Long Live The Dodo

Unity C#. PC & Mobile.
3 weeks development time.
Gameplay & AI programmer.

This project was the second mini-project from our school assignment centered around learning about the concepting phase of game development, so this was made right after the Morbus demo.

The concept itself is an RTS-inspired mobile game, where you have to save your colony of dodos from human colonizers by commanding your dodos to harvest resources and build traps or ways to escape.

We came up with this idea by using a set of constraints giving by our teachers of working on a mobile game, and we intended this to be aimed at getting beginners into the RTS genre.

The demo we created is playable on android and pc and features the ability to increase your amount of dodos, harvest resources, having colonizers invade your island and capture your dodos, and lastly, build an escape raft.

What is Long Live The Dodo

My responsibilities

In this project, I had a mixed role of doing both gameplay and AI.
As such, I worked on multiple aspects of this project. First off, just like in Morbus, I participated in brainstorming and creating small prototypes to prove concepts.
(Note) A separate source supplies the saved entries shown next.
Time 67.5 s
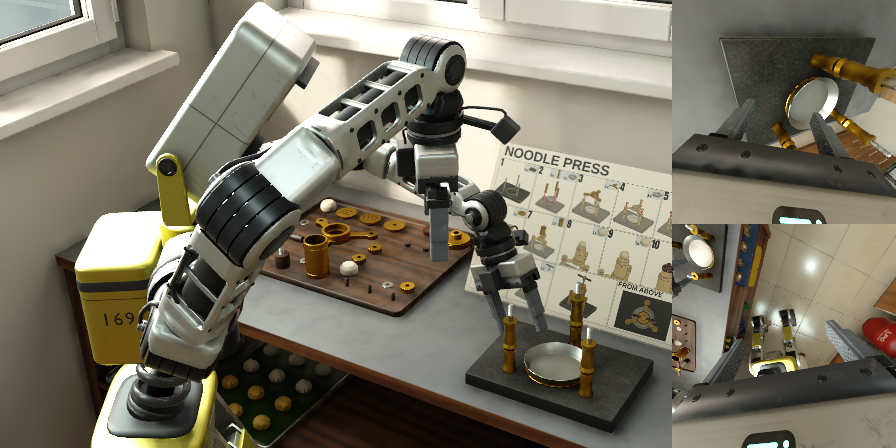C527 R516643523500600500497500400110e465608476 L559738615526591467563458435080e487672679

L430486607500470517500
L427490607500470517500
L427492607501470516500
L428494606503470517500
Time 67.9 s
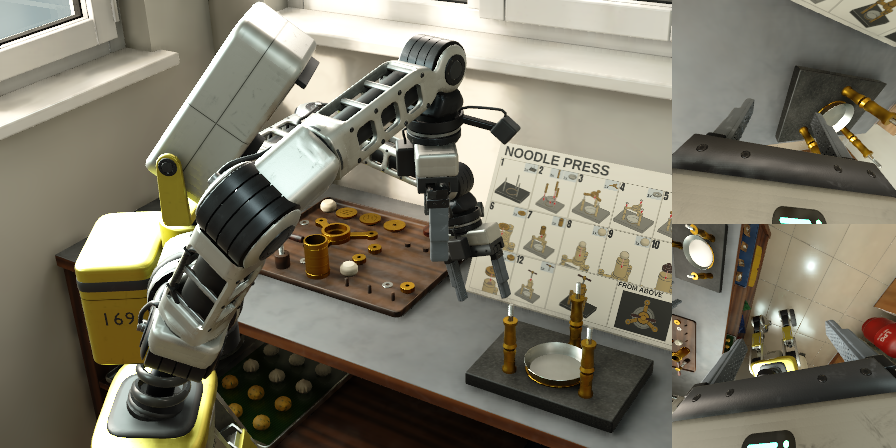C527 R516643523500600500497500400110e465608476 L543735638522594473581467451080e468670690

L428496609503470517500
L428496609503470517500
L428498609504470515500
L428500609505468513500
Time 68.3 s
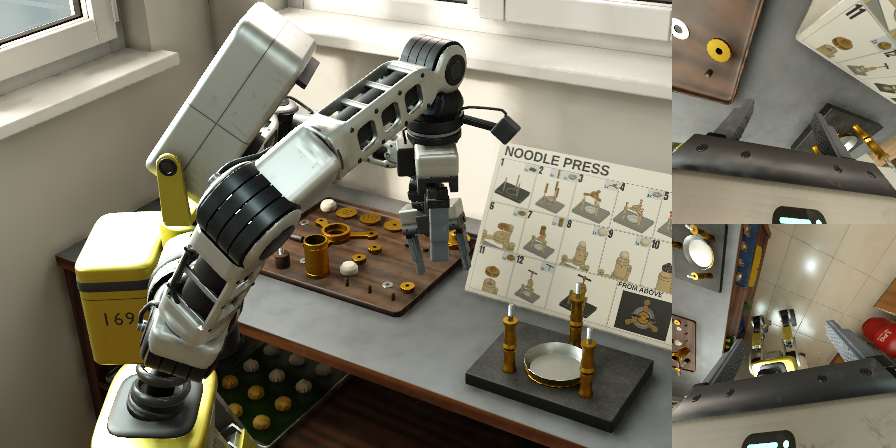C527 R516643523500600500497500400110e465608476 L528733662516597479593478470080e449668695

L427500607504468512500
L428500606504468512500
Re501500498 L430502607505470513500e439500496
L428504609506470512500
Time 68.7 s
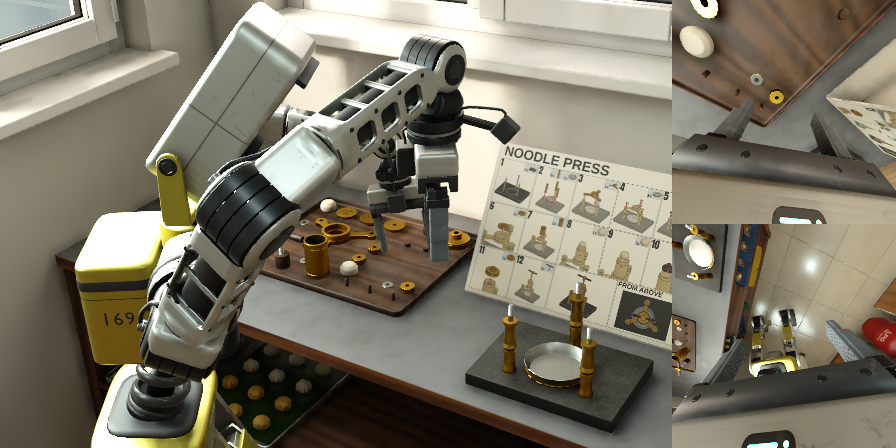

Afterward, I worked on the RTS systems, which means commanding nearby dodos to work on resource gathering and using gathered resources to escape. For this, I actually took a lot of inspiration from the Morbus need system. As such, it has some of the same design aspects and is as modular as that one. But this time is written in C# code in unity.

An overview of what these systems do:
- Tell dodos to follow the player.
- Command dodos following the player to harvest a certain resource type.
- Dodos deliver resources to stockpile and go towards available resources.
- Building system that allows you to assign dodos to carry resources to and build the escape raft.

I also implemented audio hooks into all of these systems to play specific audio clips chosen by the designers to play as specific interactions.

And I implemented and supported the input package that we are using. This ensured that we were able to build for both PC and Android for a wider testing audience.